Correct Answer: 1,4,5
Rationale 1: Hypoxemia can cause PVCs. The nurse should implement emergency orders for oxygen therapy.
Rationale 2: Multifocal PVCs are not associated with use of digoxin.
Rationale 3: Atropine is used to increase heart rate. It is not indicated for use in patients with ventricular irritability.
Rationale 4: Multifocal PVCs may herald additional dysrhythmias such as ventricular tachycardia or ventricular fibrillation.
Rationale 5: Presence of multifocal PVCs indicates increased ventricular irritability.
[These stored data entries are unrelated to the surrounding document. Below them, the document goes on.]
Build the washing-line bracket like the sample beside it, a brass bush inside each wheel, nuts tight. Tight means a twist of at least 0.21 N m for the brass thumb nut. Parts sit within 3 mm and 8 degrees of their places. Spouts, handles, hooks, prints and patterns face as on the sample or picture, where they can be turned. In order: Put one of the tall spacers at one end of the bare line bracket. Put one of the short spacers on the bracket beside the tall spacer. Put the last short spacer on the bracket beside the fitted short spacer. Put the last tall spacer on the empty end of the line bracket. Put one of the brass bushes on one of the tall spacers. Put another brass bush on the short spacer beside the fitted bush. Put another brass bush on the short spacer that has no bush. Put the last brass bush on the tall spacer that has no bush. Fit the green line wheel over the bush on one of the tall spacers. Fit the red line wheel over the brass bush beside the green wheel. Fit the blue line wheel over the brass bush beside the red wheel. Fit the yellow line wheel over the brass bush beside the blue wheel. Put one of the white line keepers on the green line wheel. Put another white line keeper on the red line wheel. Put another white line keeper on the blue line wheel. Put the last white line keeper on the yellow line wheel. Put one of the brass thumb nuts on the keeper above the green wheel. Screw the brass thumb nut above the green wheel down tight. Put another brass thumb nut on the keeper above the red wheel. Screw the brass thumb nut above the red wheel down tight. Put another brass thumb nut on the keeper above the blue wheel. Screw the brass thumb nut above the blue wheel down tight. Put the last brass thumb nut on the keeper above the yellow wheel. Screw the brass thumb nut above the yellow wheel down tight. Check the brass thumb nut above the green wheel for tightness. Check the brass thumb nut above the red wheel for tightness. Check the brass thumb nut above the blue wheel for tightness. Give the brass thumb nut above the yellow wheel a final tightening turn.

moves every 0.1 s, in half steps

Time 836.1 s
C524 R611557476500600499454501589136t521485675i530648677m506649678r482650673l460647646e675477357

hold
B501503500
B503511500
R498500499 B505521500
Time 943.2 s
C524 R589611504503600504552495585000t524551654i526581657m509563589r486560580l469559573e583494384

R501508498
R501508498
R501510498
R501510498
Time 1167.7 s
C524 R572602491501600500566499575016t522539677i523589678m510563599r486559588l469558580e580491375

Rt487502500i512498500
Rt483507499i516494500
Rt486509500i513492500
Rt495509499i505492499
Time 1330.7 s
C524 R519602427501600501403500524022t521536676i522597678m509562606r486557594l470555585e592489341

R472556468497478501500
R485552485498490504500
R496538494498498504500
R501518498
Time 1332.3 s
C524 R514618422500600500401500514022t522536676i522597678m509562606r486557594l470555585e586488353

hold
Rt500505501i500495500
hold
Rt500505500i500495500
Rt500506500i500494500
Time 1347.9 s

The nurse should contact the health care provider and discuss treatment options, such as adding medications.
The nurse notes this rhythm on the patient’s cardiac monitor. What is the nurse’s priority intervention?
- Check the patient’s pulse.
- Administer oxygen.
- Call a code blue.
- Prepare to cardiovert the patient.
Correct Answer: 1
Rationale 1: The nurse should first check the patient’s pulse before taking other actions. This tracing could represent ventricular fibrillation or a loose or damaged monitor lead. The nurse must assess the patient and not depend solely on the cardiac monitor.
Rationale 2: Oxygen administration may be indicated, but this is not the nurse’s highest priority.
Rationale 3: The nurse may need to call a code blue but this is not a certainty. Another intervention takes priority.
Rationale 4: The nurse should not assume that this patient requires cardioversion.